From Polyhedra to Crystals: A Graph-Theoretic Framework for Crystal Structure Generation

TL;DR

This paper introduces a graph-theoretic method for crystal structure generation based on polyhedral tiling, improving efficiency and interpretability over traditional random methods, and demonstrating its effectiveness on common crystal types.

Contribution

A novel geometric and topological framework encoding polyhedra as dual graphs for systematic crystal structure prediction.

Findings

Successfully reconstructed FCC, HCP, and BCC structures from dual graphs.

Provides a new pathway for generating crystal structures based on polyhedral targets.

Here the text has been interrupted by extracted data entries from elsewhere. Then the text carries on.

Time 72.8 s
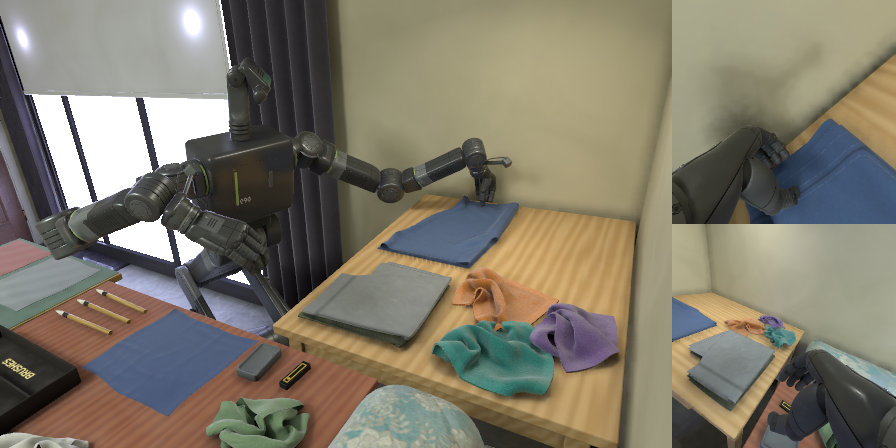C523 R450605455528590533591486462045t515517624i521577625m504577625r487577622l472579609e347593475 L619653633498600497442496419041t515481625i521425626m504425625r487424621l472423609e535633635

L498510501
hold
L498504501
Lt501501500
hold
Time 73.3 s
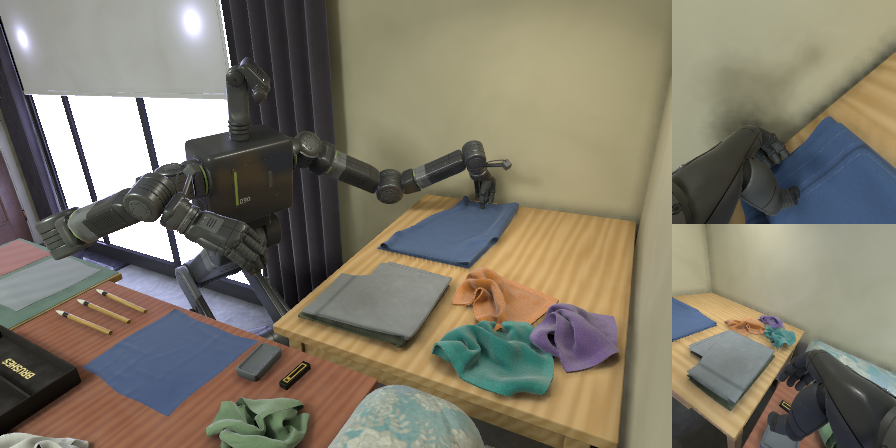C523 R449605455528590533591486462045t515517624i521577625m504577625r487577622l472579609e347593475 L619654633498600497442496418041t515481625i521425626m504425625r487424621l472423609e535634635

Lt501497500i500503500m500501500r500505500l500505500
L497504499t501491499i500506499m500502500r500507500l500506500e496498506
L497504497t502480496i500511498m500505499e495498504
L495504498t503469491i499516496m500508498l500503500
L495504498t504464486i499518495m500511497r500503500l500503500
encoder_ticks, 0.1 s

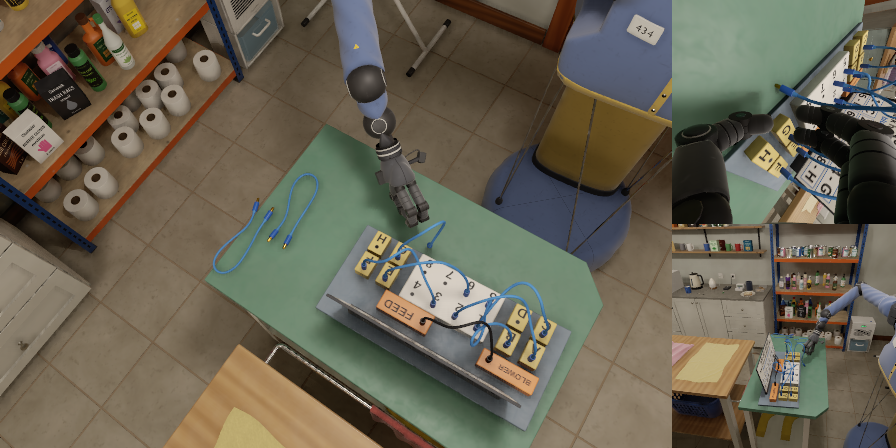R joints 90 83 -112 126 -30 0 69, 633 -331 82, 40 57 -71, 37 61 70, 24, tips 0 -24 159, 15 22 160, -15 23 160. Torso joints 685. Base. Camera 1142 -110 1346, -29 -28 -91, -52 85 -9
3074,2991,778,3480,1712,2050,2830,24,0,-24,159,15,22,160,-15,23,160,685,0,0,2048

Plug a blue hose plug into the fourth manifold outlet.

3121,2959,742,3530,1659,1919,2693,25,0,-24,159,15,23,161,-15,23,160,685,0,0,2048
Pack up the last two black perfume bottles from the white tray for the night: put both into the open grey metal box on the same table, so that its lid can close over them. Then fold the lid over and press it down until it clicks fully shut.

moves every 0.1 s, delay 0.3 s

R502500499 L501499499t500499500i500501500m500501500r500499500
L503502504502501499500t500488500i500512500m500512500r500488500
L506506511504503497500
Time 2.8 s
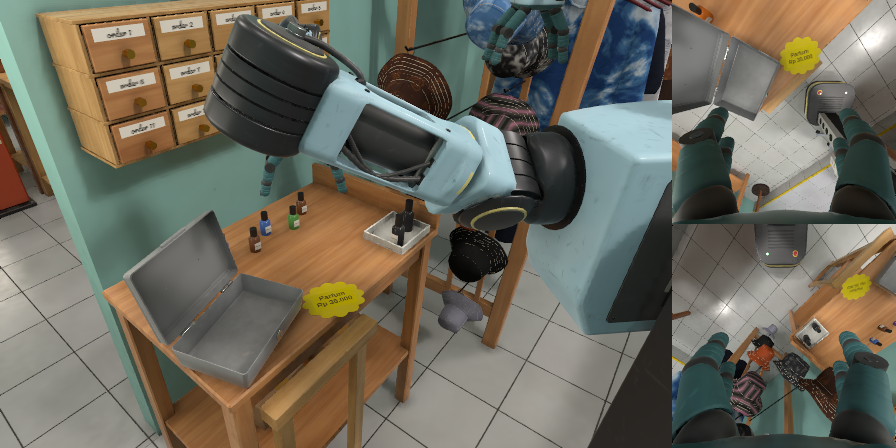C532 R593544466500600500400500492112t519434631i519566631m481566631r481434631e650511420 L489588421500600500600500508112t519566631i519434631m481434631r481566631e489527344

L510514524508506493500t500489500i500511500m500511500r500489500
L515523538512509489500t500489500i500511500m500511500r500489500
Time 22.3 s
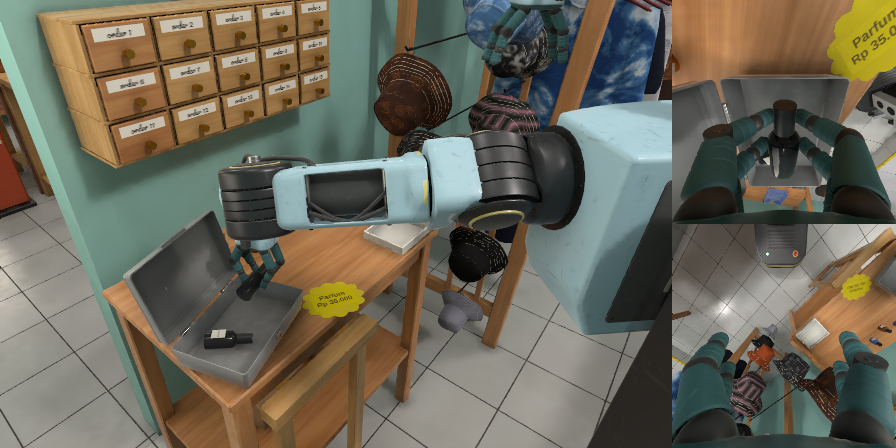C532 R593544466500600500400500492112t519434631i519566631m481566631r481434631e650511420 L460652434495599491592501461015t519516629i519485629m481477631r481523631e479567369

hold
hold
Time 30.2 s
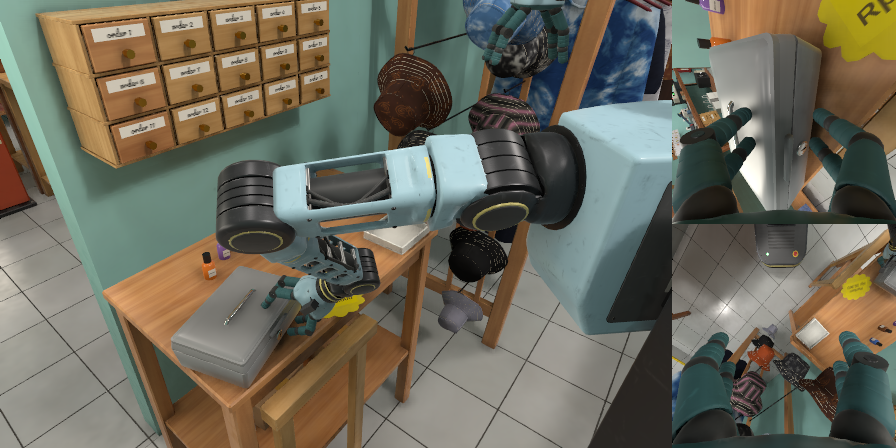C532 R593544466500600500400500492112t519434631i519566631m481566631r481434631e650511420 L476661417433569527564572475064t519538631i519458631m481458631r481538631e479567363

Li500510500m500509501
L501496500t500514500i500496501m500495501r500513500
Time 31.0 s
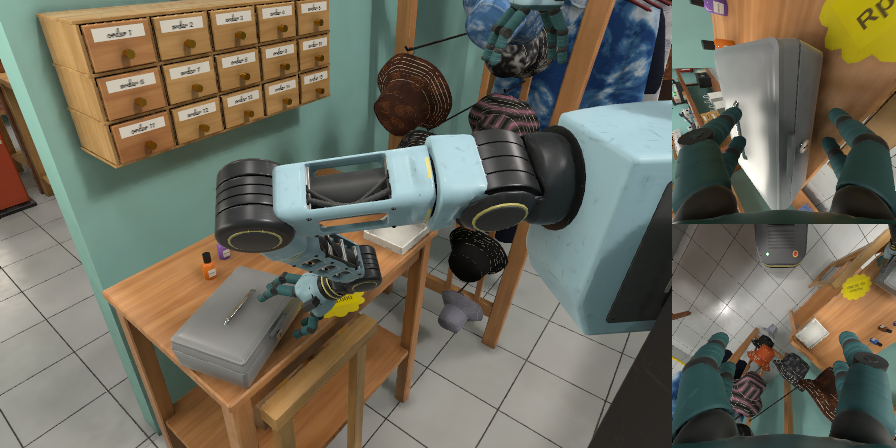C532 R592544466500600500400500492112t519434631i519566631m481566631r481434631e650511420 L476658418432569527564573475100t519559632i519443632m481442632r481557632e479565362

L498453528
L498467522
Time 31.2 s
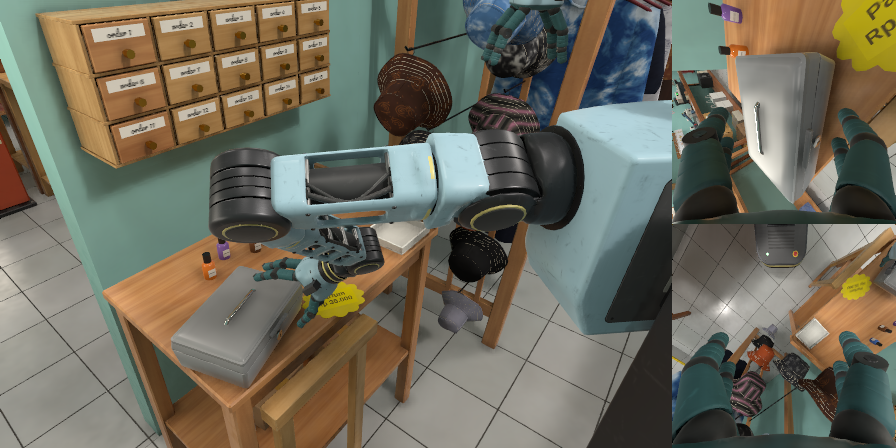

Potential to accelerate discovery of new materials in electronics and energy storage.

Abstract

Crystal structures can be viewed as assemblies of space-filling polyhedra, which play a critical role in determining material properties such as ionic conductivity and dielectric constant. However, most conventional crystal structure prediction methods rely on random structure generation and do not explicitly incorporate polyhedral tiling, limiting their efficiency and interpretability. In this highlight, we introduced a novel crystal structure generation method based on discrete geometric analysis of polyhedral information. The geometry and topology of space-filling polyhedra are encoded as a dual periodic graph, and the corresponding crystal structure is obtained via the standard realization of this graph. We demonstrate the effectiveness of our approach by reconstructing face-centered cubic (FCC), hexagonal close-packed (HCP), and body-centered cubic (BCC) structures from their dual periodic graphs. This method offers a new pathway for systematically generating crystal structures based on target polyhedra, potentially accelerating the discovery of novel materials for applications in electronics, energy storage, and beyond.